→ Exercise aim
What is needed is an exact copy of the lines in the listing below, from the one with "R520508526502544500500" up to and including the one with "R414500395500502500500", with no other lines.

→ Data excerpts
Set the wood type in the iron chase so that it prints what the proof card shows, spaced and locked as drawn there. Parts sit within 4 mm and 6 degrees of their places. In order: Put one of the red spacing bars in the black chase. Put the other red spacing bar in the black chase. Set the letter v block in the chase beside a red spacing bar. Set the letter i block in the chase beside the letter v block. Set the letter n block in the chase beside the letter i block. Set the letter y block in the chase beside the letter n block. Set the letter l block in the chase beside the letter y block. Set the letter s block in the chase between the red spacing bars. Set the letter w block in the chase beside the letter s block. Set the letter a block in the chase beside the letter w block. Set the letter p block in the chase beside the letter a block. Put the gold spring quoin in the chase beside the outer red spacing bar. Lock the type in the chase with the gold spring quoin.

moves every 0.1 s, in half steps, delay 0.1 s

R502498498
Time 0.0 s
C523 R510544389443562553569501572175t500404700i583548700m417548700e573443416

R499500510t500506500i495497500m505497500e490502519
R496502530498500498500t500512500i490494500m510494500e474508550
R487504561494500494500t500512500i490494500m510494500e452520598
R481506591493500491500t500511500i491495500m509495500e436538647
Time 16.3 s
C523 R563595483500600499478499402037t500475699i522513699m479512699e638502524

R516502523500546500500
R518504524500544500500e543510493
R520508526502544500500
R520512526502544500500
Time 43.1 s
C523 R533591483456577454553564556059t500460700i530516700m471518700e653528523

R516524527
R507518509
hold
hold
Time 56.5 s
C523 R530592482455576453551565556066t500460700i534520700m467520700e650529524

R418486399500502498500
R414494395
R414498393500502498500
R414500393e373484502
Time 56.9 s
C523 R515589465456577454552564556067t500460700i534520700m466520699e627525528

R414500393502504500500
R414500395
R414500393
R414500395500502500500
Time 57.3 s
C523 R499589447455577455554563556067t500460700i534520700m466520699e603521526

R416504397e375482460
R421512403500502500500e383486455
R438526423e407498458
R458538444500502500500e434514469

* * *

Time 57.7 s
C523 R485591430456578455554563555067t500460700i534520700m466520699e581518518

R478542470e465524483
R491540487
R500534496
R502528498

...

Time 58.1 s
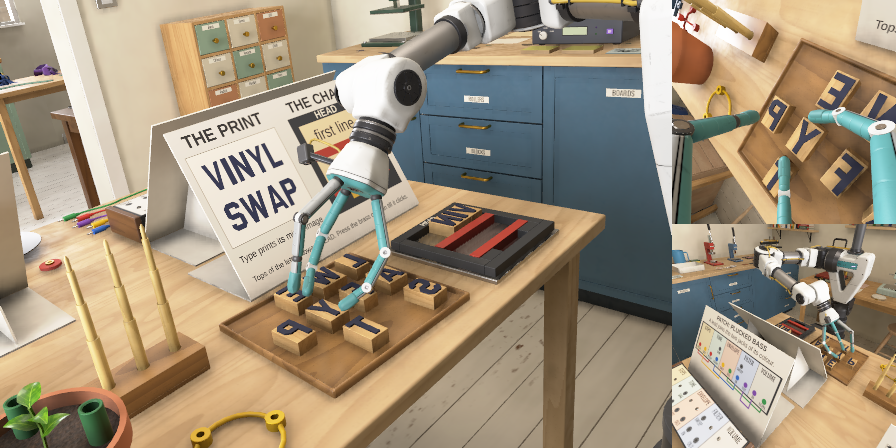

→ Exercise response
R520508526502544500500
R520512526502544500500
Time 43.1 s
C523 R533591483456577454553564556059t500460700i530516700m471518700e653528523

R516524527
R507518509
hold
hold
Time 56.5 s
C523 R530592482455576453551565556066t500460700i534520700m467520700e650529524

R418486399500502498500
R414494395
R414498393500502498500
R414500393e373484502
Time 56.9 s
C523 R515589465456577454552564556067t500460700i534520700m466520699e627525528

R414500393502504500500
R414500395
R414500393
R414500395500502500500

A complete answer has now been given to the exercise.